Per configurare un’azione, ti serviranno i dettagli API del servizio che vuoi connettere, incluse le informazioni di autenticazione e uno schema OpenAPI. Un GPT può usare app o azioni, ma non entrambe contemporaneamente.

Ogni azione è definita da due componenti principali: il modo in cui il GPT si autentica con l’API e uno schema che definisce cosa può fare l’API.

Limitazioni

Se la tua area di lavoro non consente alcun dominio di azione, le azioni personalizzate dei GPT non possono essere eseguite perché nessun dominio di azione può superare i controlli dell’elenco di consentiti. Questo non significa necessariamente che tutta la visibilità o l’accesso ai GPT sia bloccato.

Le azioni non sono disponibili per la modalità Pro. Quando crei o modifichi un GPT con azioni personalizzate, il selettore del modello mostra solo i modelli non Pro che supportano le azioni.

Crea un’azione

Nell’editor GPT, vai alla sezione Azioni e seleziona Crea nuova azione.

Configurerai quindi il modo in cui il tuo GPT si connette a un’API esterna e la usa.

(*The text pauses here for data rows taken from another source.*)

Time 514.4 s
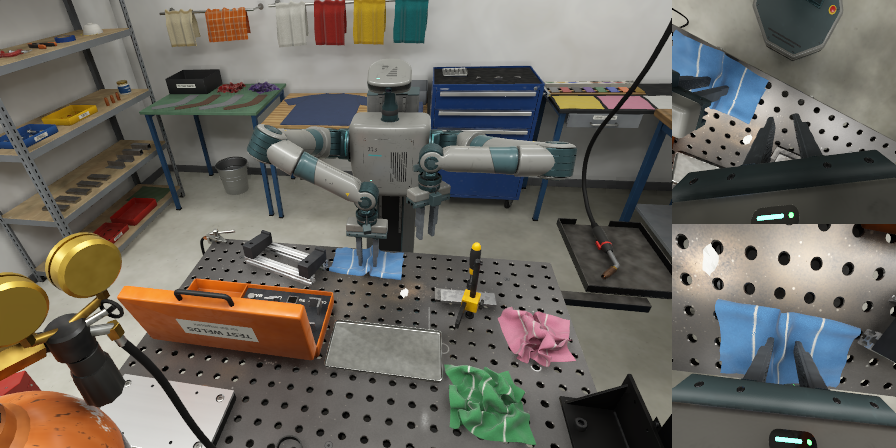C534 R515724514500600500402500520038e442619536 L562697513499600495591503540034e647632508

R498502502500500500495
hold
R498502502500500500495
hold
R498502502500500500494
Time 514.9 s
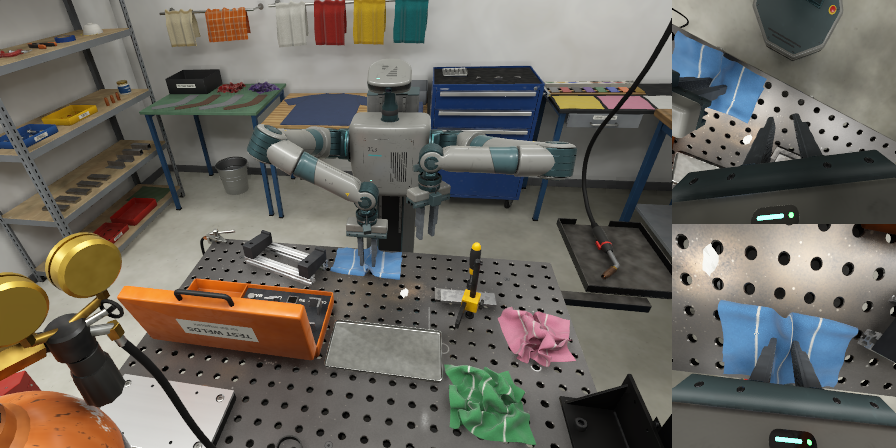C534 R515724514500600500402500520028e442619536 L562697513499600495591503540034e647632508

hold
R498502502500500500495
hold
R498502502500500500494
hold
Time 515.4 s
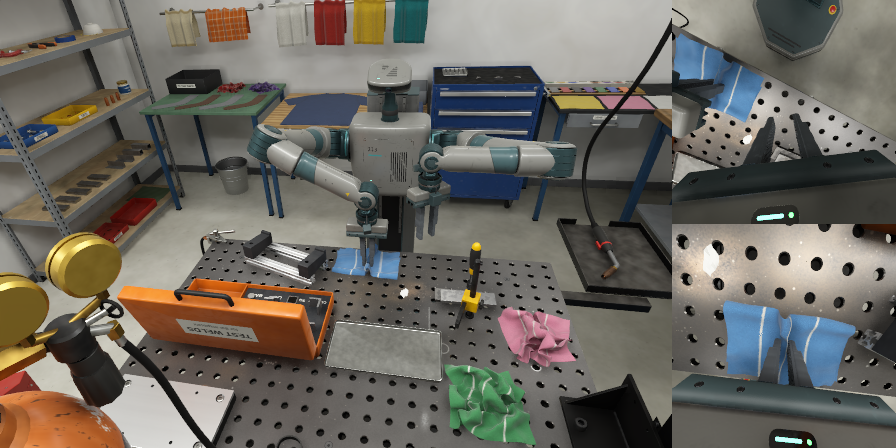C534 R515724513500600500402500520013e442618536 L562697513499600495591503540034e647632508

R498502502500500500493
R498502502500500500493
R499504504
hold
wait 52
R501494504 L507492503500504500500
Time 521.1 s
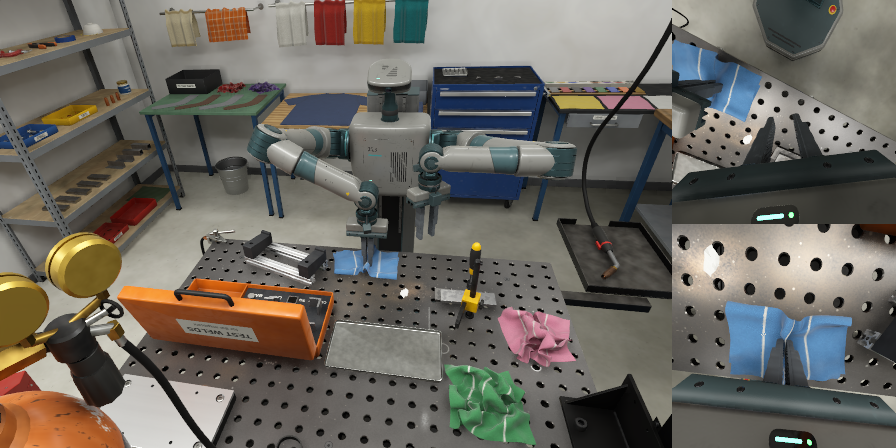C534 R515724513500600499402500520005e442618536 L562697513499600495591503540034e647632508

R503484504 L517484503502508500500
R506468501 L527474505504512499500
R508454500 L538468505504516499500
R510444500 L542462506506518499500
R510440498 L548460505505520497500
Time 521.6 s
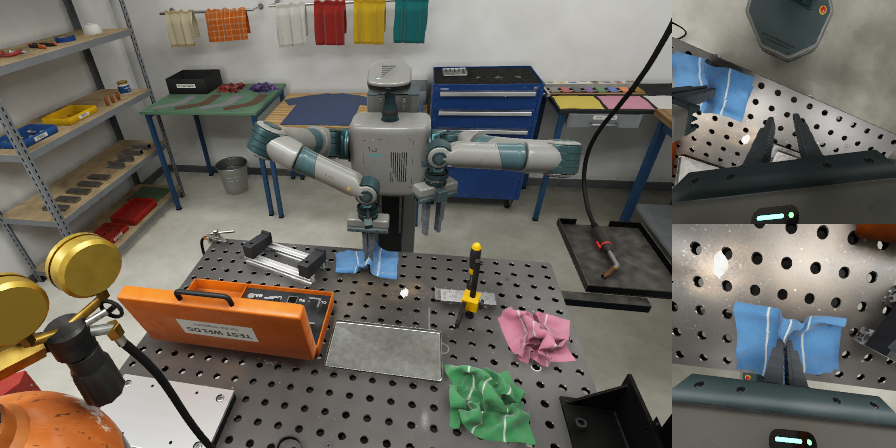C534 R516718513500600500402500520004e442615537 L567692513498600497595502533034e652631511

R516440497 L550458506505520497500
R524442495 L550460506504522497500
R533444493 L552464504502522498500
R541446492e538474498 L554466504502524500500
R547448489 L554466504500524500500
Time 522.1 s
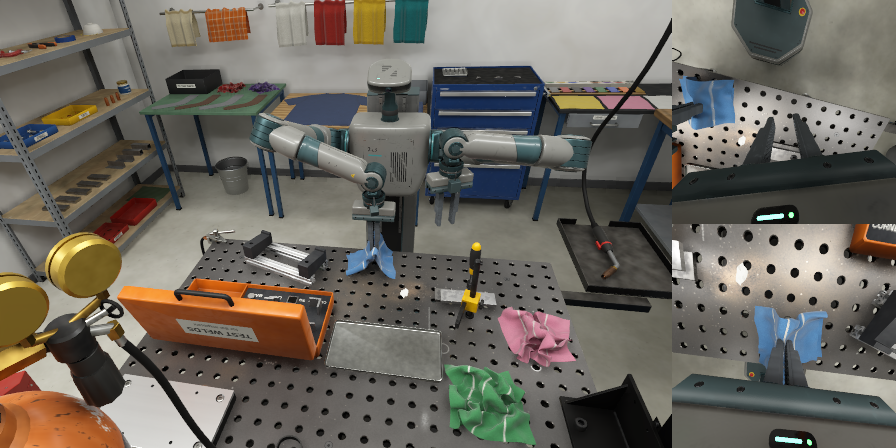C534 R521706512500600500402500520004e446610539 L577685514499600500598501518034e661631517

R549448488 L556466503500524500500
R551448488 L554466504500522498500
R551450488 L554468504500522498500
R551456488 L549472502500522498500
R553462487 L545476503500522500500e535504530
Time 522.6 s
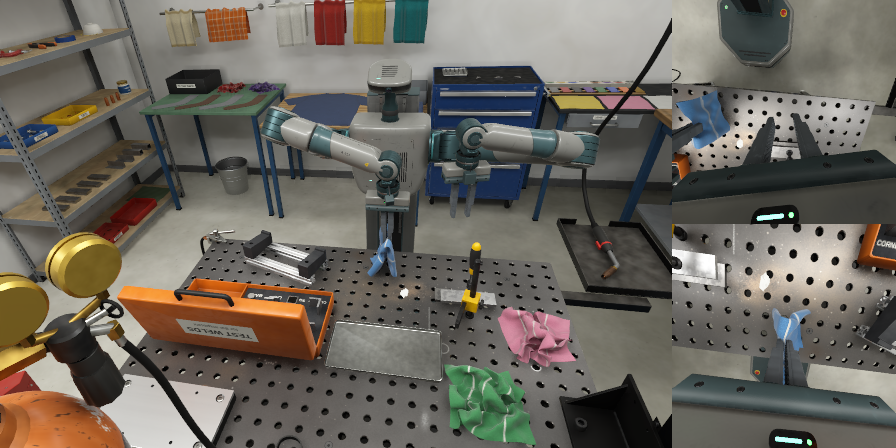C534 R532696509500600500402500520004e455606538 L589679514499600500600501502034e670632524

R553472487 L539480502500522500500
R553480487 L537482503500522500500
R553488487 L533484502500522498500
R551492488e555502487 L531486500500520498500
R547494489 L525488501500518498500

Dopo aver configurato un’azione, testala in Anteprima per confermare che si comporti come previsto.

Autenticazione

L’autenticazione controlla il modo in cui il tuo GPT si connette a un’API esterna.

Opzioni disponibili:

  • Nessuna: non è richiesta alcuna autenticazione

  • Chiave API: usa una chiave segreta per autorizzare le richieste

  • OAuth: usa l’accesso dell’utente per l’accesso basato su account

Chiave API

Usa l’autenticazione con chiave API per l’accesso server-to-server. Può essere configurata come:

  • Basic

  • Bearer

  • Intestazione personalizzata

OAuth

Usa OAuth quando le azioni richiedono account utente. OAuth richiede:

  • ID client e segreto client

  • URL di autorizzazione e URL token

  • Ambito e metodo di scambio dei token

L’editor fornisce un URL di callback per completare il flusso OAuth.

Schema

Lo schema definisce cosa può fare la tua API. Indica a ChatGPT:

  • Quale server chiamare

  • Quali endpoint sono disponibili

  • Quali parametri accettano

  • Come viene identificata ogni azione (ID operazione)

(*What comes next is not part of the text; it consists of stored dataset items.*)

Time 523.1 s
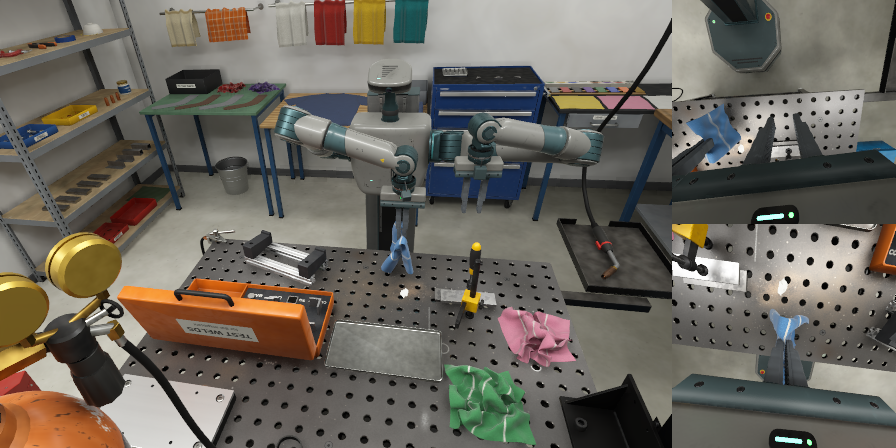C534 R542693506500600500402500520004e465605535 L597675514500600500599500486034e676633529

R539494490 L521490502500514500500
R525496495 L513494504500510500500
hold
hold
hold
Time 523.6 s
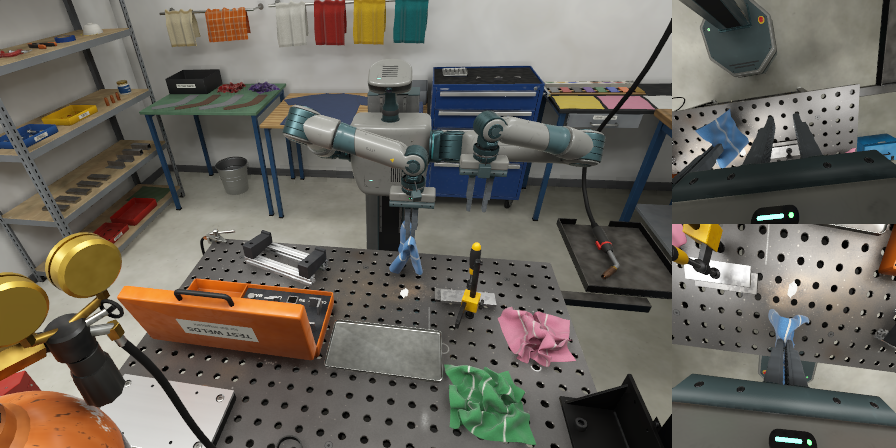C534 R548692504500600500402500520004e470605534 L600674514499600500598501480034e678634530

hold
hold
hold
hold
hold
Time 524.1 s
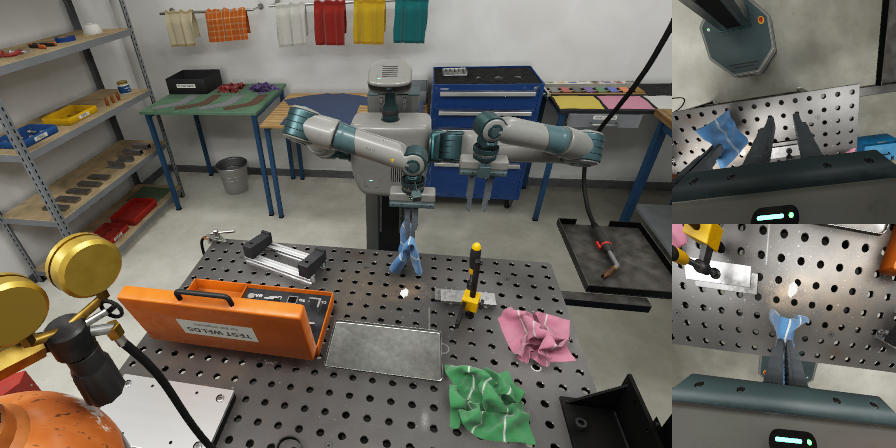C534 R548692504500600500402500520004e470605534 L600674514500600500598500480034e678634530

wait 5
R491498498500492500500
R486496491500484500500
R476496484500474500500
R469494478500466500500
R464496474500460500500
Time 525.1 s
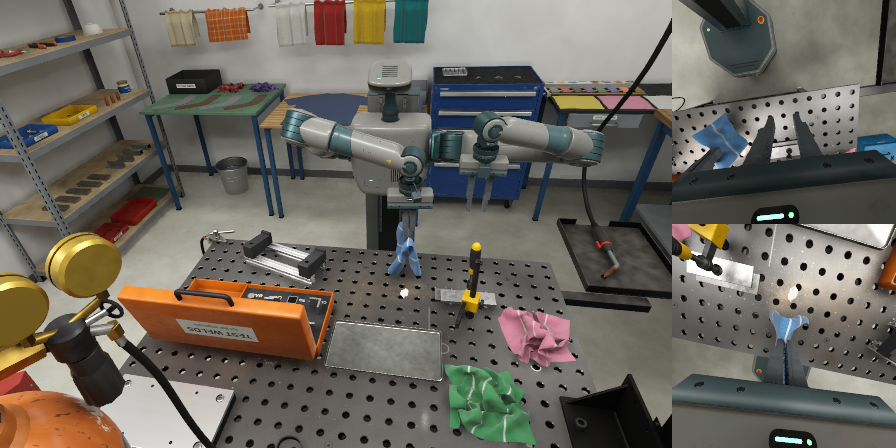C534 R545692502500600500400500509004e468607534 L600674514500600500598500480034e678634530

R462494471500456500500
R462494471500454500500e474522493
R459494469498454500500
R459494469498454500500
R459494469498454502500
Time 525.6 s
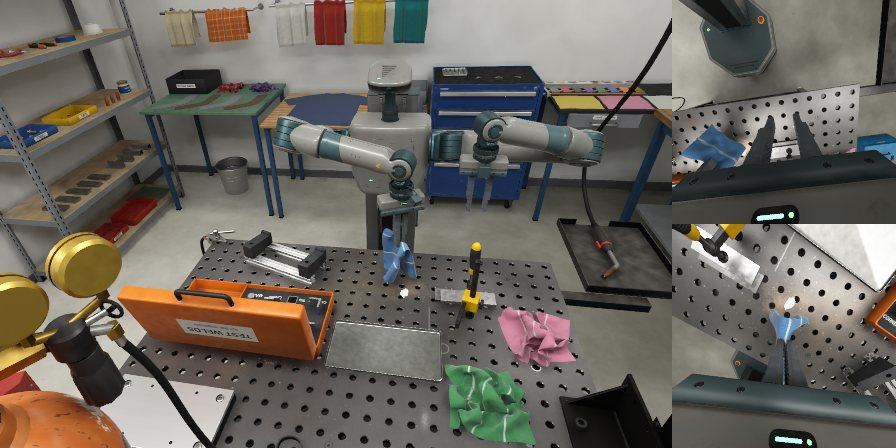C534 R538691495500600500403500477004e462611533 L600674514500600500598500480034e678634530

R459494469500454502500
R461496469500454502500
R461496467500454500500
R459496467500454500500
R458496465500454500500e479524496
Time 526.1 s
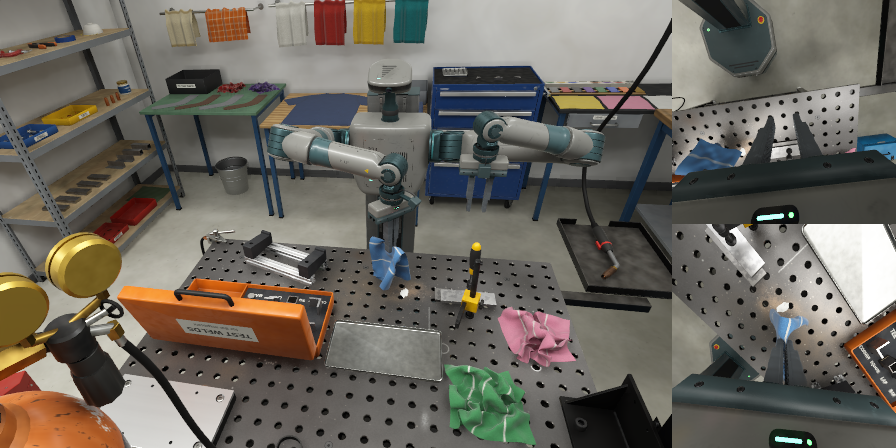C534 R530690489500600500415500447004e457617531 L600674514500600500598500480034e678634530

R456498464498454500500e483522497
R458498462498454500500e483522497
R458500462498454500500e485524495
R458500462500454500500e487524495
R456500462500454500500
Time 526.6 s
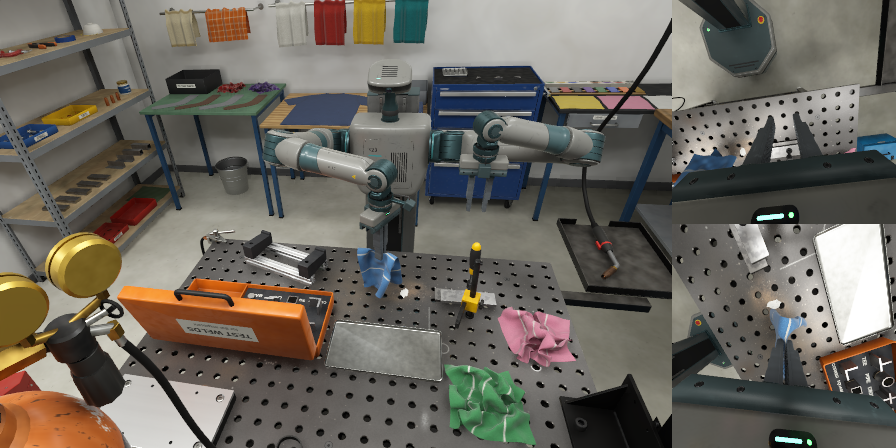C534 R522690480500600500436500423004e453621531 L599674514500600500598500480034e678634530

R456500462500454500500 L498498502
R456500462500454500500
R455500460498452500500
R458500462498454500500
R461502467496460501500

Lo schema deve essere fornito come specifica OpenAPI in JSON o YAML.

Aggiungi uno schema

Puoi aggiungere uno schema in tre modi:

  • Incollalo direttamente nell’editor

  • Importalo da un URL

  • Parti da un esempio integrato:

    • Meteo (JSON)

    • Negozio di animali (YAML)

    • Modello vuoto

Se lo schema è valido, l’editor mostra le azioni rilevate. Se non è valido, vengono visualizzati gli errori di convalida.

Restrizioni dell’area di lavoro (Enterprise ed Edu)

Se vedi il messaggio:


«Nessun dominio è consentito dalle impostazioni della tua area di lavoro».

Significa che le azioni sono limitate dalle impostazioni della tua area di lavoro.

  • Gli amministratori possono consentire tutti i domini o limitare le azioni ai domini approvati.

  • Se non è consentito alcun dominio, non puoi usare le azioni.

Per i controlli a livello di area di lavoro sulle azioni e sulle restrizioni dei domini, vedi: Gestione dell’accesso ai GPT nelle aree di lavoro Enterprise ed Edu.

Privacy e controlli utente

  • Ogni azione può includere un URL dell’Informativa sulla privacy.

  • I GPT pubblici (link o GPT Store) con azioni devono includere un URL valido dell’informativa sulla privacy.

  • Agli utenti potrebbe essere chiesto di approvare le azioni prima che vengano eseguite.

  • Per le azioni OAuth, gli utenti possono rivedere e gestire gli account connessi.

Aiuto aggiuntivo

Per assistenza nella scrittura o nel debug delle azioni, usa l’ActionsGPT ufficiale.